Concelebrating with Francis were priests who, commemorating the 50th anniversary of their ordination, renewed their vows with a definitive “yes”. Vincentian nuns who work at Santa Marta also renewed their vows. “It is all a history that ends and begins in this solemnity that we are celebrating today: the history of mankind, when he leaves paradise”, the Pope noted at the beginning of the homily. After man sins, the Lord commands him to walk and fill the earth: “Be fruitful and go forth”. However, “the Lord was paying attention to what man was doing”. Thus, “several times when man made mistakes, God punished man: let us think of Babel or of the flood”.

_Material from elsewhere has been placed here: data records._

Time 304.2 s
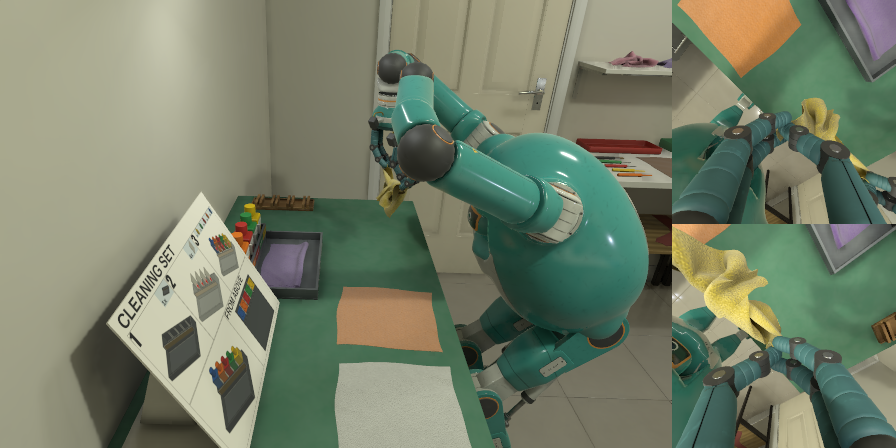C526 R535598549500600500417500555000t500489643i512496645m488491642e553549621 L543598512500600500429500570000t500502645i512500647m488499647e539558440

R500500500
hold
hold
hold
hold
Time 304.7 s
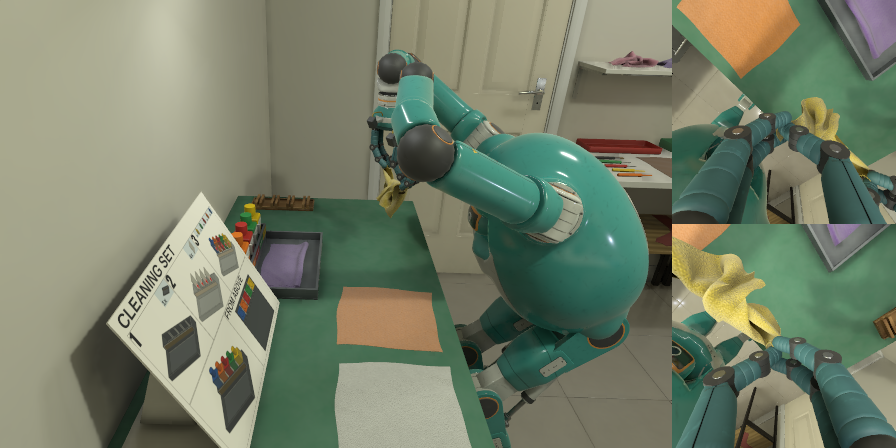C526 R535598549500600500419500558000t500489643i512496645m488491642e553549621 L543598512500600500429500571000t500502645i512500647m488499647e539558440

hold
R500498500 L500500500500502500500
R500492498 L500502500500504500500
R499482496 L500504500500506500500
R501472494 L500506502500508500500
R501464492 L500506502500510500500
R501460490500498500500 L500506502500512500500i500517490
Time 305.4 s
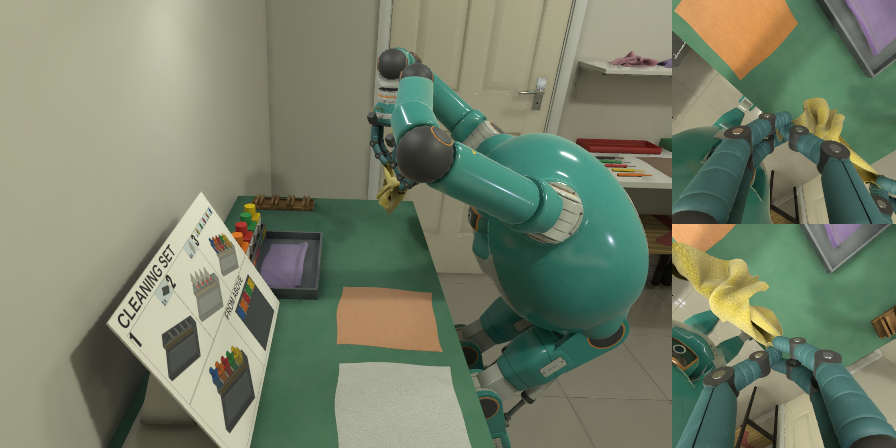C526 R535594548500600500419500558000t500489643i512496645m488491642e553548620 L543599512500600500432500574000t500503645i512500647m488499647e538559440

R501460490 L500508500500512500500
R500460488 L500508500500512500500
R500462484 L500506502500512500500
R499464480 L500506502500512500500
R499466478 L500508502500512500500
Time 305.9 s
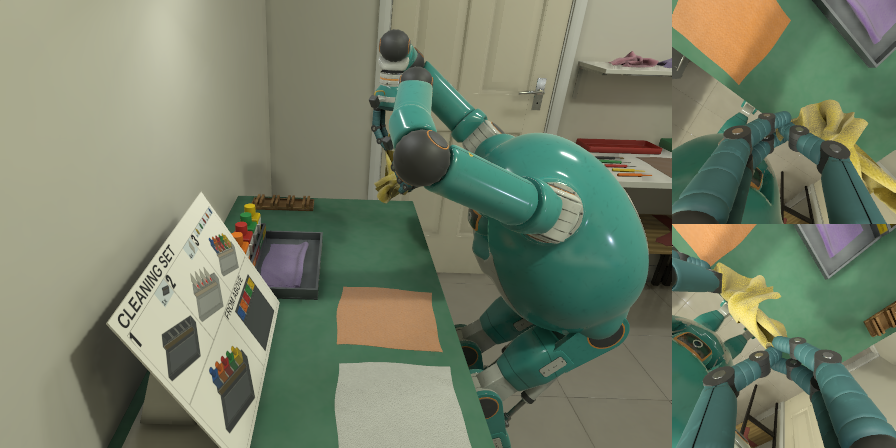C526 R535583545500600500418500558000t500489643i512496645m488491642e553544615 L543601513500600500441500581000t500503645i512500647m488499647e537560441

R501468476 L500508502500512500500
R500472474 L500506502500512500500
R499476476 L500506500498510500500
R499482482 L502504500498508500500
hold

In this way, God was always “watching what man was doing: at a certain point, this God who was watching and protecting man, decided to create a people and he called our father Abraham: ‘Go forth from your land, from your home’”. And Abraham “obeyed, he said ‘yes’” to the Lord, “and he left his land without knowing where he was to go”. This is “the people’s first ‘yes’ to God”. It is here, that “with Abraham, God — who watched his people — began to ‘walk with’. He walked with Abraham: ‘Walk before me’, God said to him”.

The Pope explained that God “then did the same with Moses, to whom at 80 years, God said: ‘Do this’. And Moses at 80 — he was elderly — said ‘yes!’. And he went to set the people free”.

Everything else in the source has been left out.